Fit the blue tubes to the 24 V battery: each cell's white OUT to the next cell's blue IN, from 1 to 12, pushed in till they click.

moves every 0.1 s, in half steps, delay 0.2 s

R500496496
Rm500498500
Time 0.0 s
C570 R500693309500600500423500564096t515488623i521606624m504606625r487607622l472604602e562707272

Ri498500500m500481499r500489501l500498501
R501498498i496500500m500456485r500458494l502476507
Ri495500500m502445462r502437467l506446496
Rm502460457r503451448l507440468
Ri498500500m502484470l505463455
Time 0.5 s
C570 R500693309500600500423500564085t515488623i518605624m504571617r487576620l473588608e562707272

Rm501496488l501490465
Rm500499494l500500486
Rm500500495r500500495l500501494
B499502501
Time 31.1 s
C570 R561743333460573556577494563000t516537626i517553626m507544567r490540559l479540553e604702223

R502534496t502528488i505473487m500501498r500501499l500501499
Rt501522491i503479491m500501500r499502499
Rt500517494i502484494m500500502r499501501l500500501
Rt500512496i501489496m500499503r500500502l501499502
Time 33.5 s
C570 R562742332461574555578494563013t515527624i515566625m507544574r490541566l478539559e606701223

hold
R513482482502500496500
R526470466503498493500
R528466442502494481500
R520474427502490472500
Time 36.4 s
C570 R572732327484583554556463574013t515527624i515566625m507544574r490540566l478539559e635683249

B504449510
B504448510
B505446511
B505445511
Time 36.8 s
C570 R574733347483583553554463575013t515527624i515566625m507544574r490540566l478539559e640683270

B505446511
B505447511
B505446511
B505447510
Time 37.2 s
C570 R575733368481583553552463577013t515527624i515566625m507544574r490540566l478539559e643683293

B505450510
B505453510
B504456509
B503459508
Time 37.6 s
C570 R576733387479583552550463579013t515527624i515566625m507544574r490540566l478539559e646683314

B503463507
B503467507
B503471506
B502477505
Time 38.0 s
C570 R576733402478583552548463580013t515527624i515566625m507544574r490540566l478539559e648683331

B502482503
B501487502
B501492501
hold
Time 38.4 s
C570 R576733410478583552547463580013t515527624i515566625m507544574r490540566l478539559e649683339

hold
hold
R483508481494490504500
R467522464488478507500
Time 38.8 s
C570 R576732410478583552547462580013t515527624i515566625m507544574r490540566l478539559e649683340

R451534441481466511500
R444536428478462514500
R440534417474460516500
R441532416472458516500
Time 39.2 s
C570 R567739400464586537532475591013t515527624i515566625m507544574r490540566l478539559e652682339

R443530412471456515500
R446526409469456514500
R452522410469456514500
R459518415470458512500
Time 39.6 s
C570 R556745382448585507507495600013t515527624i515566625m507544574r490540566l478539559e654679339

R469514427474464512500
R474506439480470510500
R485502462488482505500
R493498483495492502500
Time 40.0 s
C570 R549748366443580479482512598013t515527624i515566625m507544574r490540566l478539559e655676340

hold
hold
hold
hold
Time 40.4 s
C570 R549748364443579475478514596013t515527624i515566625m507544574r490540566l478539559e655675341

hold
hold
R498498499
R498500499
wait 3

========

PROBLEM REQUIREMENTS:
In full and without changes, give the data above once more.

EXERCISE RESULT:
Fit the blue tubes to the 24 V battery: each cell's white OUT to the next cell's blue IN, from 1 to 12, pushed in till they click.

moves every 0.1 s, in half steps, delay 0.2 s

R500496496
Rm500498500
Time 0.0 s
C570 R500693309500600500423500564096t515488623i521606624m504606625r487607622l472604602e562707272

Ri498500500m500481499r500489501l500498501
R501498498i496500500m500456485r500458494l502476507
Ri495500500m502445462r502437467l506446496
Rm502460457r503451448l507440468
Ri498500500m502484470l505463455
Time 0.5 s
C570 R500693309500600500423500564085t515488623i518605624m504571617r487576620l473588608e562707272

Rm501496488l501490465
Rm500499494l500500486
Rm500500495r500500495l500501494
B499502501
Time 31.1 s
C570 R561743333460573556577494563000t516537626i517553626m507544567r490540559l479540553e604702223

R502534496t502528488i505473487m500501498r500501499l500501499
Rt501522491i503479491m500501500r499502499
Rt500517494i502484494m500500502r499501501l500500501
Rt500512496i501489496m500499503r500500502l501499502
Time 33.5 s
C570 R562742332461574555578494563013t515527624i515566625m507544574r490541566l478539559e606701223

hold
R513482482502500496500
R526470466503498493500
R528466442502494481500
R520474427502490472500
Time 36.4 s
C570 R572732327484583554556463574013t515527624i515566625m507544574r490540566l478539559e635683249

B504449510
B504448510
B505446511
B505445511
Time 36.8 s
C570 R574733347483583553554463575013t515527624i515566625m507544574r490540566l478539559e640683270

B505446511
B505447511
B505446511
B505447510
Time 37.2 s
C570 R575733368481583553552463577013t515527624i515566625m507544574r490540566l478539559e643683293

B505450510
B505453510
B504456509
B503459508
Time 37.6 s
C570 R576733387479583552550463579013t515527624i515566625m507544574r490540566l478539559e646683314

B503463507
B503467507
B503471506
B502477505
Time 38.0 s
C570 R576733402478583552548463580013t515527624i515566625m507544574r490540566l478539559e648683331

B502482503
B501487502
B501492501
hold
Time 38.4 s
C570 R576733410478583552547463580013t515527624i515566625m507544574r490540566l478539559e649683339

hold
hold
R483508481494490504500
R467522464488478507500
Time 38.8 s
C570 R576732410478583552547462580013t515527624i515566625m507544574r490540566l478539559e649683340

R451534441481466511500
R444536428478462514500
R440534417474460516500
R441532416472458516500
Time 39.2 s
C570 R567739400464586537532475591013t515527624i515566625m507544574r490540566l478539559e652682339

R443530412471456515500
R446526409469456514500
R452522410469456514500
R459518415470458512500
Time 39.6 s
C570 R556745382448585507507495600013t515527624i515566625m507544574r490540566l478539559e654679339

R469514427474464512500
R474506439480470510500
R485502462488482505500
R493498483495492502500
Time 40.0 s
C570 R549748366443580479482512598013t515527624i515566625m507544574r490540566l478539559e655676340

hold
hold
hold
hold
Time 40.4 s
C570 R549748364443579475478514596013t515527624i515566625m507544574r490540566l478539559e655675341

hold
hold
R498498499
R498500499
wait 3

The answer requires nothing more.